In this answer and other's that I've read, finding the units in $\mathbb{Z}[\sqrt{2}]$ (elements of the form $a + b\sqrt{2}$ for integers $a$ and $b$) is equivalent to finding the solutions to $a^2-2b^2 = \pm 1$. So from my understanding, for a ring $R$, $u \in R$ is a unit if there exists a $v \in R$ such that $uv = vu = 1_R$, with $1_R$ being the multiplicative identity in the ring.
So I have 2 questions:
- My understanding is that we arrive at this because $(a+b\sqrt{2})(a-b\sqrt{2}) = a^2-2b^2$, so units can only come in conjugate pairs. I could intuitively reason that this is because $(a+b\sqrt{2})x$ would have a $\sqrt{2}$ term if $x$ is not conjugate, but I'm not sure if this is strictly the reason why the units are only conjugates.

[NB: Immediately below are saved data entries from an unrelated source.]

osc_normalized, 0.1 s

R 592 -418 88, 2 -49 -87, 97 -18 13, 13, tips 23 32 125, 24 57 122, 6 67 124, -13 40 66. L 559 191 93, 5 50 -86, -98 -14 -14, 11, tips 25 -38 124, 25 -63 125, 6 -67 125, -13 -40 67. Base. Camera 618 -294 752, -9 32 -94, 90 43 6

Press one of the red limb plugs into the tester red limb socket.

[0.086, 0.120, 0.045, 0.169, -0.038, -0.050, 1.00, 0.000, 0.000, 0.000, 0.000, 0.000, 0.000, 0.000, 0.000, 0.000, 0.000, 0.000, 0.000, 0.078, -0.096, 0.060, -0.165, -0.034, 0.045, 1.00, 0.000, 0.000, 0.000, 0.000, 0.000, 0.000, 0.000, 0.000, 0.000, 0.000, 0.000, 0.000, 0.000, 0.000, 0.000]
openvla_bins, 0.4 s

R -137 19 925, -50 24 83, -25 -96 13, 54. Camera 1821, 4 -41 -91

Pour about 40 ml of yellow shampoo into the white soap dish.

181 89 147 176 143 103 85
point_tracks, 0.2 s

- Why can they multiply to $-1$ and still be a unit? Is it because if $(a+b\sqrt{2})(a-b\sqrt{2}) = a^2-2b^2 = -1$, then $(a+b\sqrt{2})^2(a-b\sqrt{2})^2 = (-1)^2 = 1$, and thus the inverse of $(a+b\sqrt{2})$ is $(a+b\sqrt{2})(a-b\sqrt{2})^2$?

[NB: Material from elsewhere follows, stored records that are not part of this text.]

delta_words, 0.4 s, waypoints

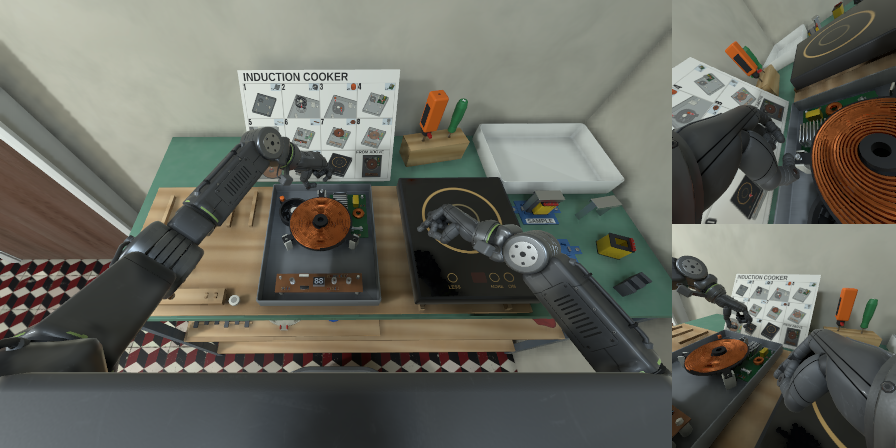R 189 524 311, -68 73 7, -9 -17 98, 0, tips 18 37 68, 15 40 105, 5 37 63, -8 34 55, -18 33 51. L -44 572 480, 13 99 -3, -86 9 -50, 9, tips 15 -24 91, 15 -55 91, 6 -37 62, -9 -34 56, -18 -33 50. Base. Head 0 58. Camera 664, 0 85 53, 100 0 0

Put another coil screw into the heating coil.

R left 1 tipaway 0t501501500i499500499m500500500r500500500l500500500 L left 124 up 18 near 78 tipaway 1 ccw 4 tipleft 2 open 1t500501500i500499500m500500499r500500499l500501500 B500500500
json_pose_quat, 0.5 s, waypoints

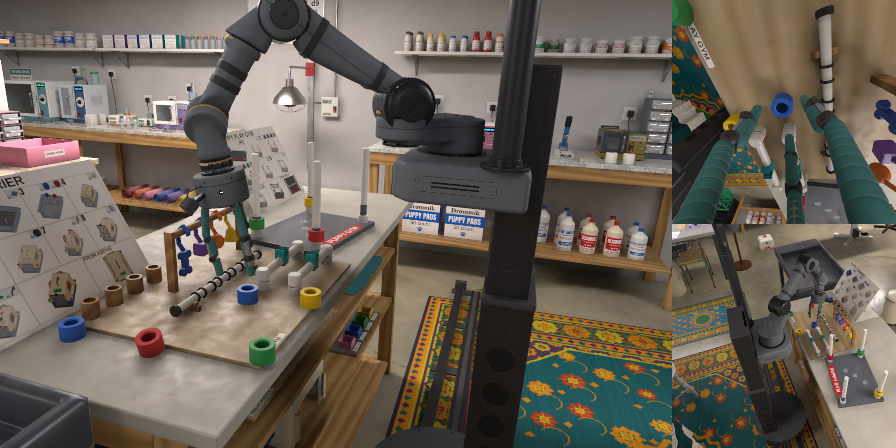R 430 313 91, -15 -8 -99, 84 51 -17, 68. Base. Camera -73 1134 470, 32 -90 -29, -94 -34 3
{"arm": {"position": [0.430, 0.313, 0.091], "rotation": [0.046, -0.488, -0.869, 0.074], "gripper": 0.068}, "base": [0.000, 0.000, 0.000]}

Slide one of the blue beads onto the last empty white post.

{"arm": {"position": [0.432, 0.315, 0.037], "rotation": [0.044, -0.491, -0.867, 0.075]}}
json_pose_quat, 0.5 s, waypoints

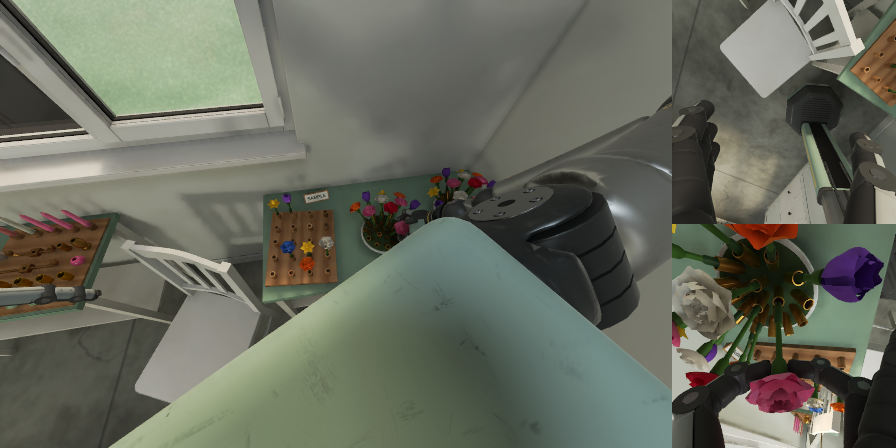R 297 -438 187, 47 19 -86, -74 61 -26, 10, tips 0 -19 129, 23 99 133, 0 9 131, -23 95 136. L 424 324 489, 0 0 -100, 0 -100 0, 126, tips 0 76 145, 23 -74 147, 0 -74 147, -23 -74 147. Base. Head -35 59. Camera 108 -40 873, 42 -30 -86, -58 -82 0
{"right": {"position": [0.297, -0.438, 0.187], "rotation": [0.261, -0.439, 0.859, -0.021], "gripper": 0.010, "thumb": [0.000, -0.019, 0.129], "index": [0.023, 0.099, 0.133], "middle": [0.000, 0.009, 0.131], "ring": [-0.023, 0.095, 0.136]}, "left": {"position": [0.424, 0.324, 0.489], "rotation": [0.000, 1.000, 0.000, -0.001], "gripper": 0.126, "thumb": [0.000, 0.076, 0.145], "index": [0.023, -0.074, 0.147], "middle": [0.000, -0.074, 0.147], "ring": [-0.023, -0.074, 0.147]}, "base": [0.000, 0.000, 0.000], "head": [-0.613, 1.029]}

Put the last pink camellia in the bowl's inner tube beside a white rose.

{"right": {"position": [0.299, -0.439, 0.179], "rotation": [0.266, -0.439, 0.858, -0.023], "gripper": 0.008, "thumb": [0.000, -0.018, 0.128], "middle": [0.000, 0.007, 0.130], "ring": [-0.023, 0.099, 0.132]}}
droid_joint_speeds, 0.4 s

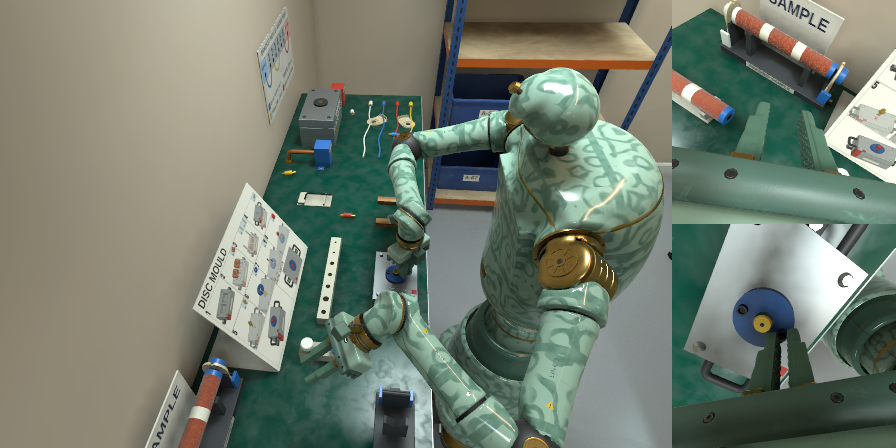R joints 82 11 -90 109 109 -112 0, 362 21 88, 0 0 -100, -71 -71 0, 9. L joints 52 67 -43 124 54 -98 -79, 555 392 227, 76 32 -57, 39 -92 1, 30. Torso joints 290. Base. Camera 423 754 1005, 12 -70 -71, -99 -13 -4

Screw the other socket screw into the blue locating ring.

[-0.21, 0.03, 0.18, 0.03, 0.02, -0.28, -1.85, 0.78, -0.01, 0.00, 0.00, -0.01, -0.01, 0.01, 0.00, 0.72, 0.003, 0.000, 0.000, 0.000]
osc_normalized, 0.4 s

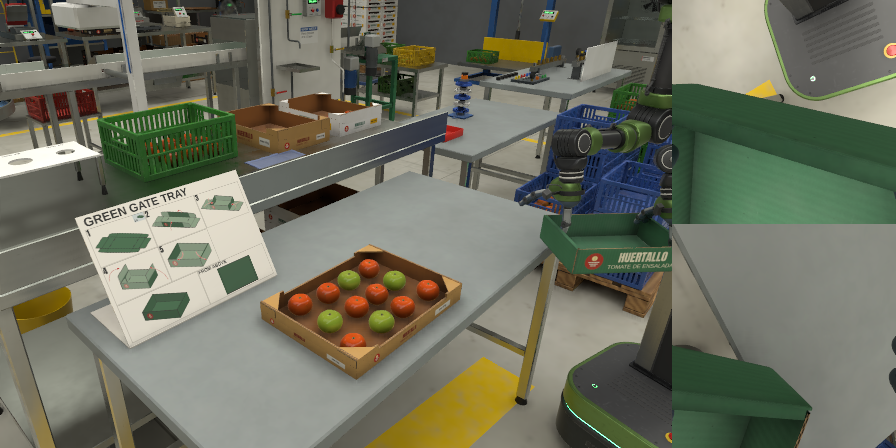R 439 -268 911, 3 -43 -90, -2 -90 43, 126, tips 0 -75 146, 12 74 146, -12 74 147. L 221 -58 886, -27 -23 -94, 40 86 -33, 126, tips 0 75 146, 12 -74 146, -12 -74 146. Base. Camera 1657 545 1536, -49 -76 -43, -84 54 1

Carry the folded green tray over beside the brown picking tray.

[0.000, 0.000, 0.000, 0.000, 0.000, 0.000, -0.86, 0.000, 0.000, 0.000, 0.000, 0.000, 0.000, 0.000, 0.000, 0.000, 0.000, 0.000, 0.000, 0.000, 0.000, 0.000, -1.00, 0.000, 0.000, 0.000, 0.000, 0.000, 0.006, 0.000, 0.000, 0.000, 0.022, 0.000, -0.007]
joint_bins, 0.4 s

Define the norm $N:\mathbb Z[\sqrt 2]\mapsto \mathbb Z$ as follows: $$N(a+b\sqrt 2)=a^2-2b^2\tag{1}$$ or $$N(x)=x\bar{x}\tag{2}$$ Then notice that for all $x,y\in\mathbb Z[\sqrt 2]$, we have that $$N(xy)=N(x)N(y)\tag{3}$$ Thus, suppose that $x\in\mathbb Z[\sqrt 2]$ is a unit. Then let $x^{-1}$ be its inverse. We have by $(3)$ that $$1=N(1)=N(xx^{-1})=N(x)N(x^{-1})$$ and so $N(x)$, which is an integer, is a unit, with multiplicative inverse $N(x^{-1})$. Since the only units in $\mathbb Z$ are $\pm 1$, we have that $N(x)=a^2-2b^2$ must equal $+1$ or $-1$.

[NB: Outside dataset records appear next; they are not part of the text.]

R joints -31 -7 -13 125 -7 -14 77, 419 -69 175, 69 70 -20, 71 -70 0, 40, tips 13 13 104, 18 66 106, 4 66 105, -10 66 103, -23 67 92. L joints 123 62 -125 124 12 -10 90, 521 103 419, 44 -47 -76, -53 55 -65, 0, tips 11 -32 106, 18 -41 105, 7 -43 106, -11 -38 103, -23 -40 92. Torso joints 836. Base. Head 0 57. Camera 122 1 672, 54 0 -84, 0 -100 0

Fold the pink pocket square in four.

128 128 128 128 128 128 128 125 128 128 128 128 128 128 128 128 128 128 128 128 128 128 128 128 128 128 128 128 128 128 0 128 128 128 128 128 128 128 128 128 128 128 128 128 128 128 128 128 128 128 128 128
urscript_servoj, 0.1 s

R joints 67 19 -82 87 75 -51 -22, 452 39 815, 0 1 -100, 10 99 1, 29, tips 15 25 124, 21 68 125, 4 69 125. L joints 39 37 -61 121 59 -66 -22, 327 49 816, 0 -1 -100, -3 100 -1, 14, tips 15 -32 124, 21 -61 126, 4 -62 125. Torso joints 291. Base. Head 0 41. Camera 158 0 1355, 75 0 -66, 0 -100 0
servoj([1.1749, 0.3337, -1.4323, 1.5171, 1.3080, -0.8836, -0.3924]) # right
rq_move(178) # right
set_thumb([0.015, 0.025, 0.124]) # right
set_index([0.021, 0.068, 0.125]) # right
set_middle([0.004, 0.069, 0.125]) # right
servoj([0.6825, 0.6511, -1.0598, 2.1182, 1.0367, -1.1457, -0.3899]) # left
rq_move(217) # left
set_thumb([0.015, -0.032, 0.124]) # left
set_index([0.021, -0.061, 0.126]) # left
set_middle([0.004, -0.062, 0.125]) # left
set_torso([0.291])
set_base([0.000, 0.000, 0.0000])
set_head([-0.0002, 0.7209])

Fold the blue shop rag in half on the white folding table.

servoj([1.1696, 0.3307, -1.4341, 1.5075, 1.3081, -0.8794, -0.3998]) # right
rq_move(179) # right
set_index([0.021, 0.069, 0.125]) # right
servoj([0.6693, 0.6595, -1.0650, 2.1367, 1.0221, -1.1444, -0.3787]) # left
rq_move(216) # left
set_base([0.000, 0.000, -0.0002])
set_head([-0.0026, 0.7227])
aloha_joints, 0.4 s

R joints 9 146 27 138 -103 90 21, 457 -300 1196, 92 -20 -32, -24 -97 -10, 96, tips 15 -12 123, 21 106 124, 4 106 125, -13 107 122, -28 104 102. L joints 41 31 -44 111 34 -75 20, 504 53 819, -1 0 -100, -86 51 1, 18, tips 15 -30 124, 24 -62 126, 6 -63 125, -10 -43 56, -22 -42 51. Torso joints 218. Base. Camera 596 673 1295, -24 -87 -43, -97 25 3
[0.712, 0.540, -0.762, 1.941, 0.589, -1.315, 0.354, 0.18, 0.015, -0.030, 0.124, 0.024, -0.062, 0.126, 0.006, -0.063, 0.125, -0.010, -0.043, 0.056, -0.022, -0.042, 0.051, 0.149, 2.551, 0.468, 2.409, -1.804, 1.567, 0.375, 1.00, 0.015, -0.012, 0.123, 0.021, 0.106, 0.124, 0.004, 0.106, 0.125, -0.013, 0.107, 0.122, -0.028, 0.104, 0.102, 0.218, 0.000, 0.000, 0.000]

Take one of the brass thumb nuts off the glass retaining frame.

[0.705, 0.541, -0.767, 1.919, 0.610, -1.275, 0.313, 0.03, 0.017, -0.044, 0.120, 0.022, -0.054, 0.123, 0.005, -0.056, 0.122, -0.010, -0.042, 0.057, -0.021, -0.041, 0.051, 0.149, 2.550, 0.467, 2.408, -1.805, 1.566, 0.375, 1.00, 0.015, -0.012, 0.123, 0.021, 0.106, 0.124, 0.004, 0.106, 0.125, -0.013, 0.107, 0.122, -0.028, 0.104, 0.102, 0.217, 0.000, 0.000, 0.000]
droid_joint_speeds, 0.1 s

This proves that $a^2-2b^2$ must equal $1$ or $-1$ if $x$ is a unit. Now we must prove the converse.
Suppose $N(x)=a^2-2b^2=\pm 1$. Then, by $(2)$, $x\bar{x}=1$ or $x\bar{x}=-1$. If the former is true, then $\bar{x}$ is the inverse of $x$ and $x$ is a unit; if the latter is true, then $-\bar{x}$ is the inverse of $x$ and $x$ is a unit.
Proof complete!
Now I shall address a generalized form of your first question. Suppose that $x,y\in\mathbb Z[\sqrt 2]$, and that $xy\in\mathbb Z$. Write $x=a+b\sqrt 2$ and $y=c+d\sqrt 2$. Then $$xy=(ac+2bd)+(ad+bc)\sqrt{2}$$ For $xy\in\mathbb Z$ to hold, it must be true that the coefficient $ad+bc$ of $\sqrt 2$ vanishes. Thus, we have $$ad+bc=0$$ or $$\frac{a}{b}=-\frac{c}{d}$$ ...which implies that the ratios of the rational and irrational parts of $x$ and $y$ are equal and opposite. This is equivalent to stating the existence of $z\in\mathbb Z[\sqrt 2]$ such that $z|x$ and $\bar{z}|y$.
If you apply this to units, you can see that it is indeed true that all units must come in conjugate pairs.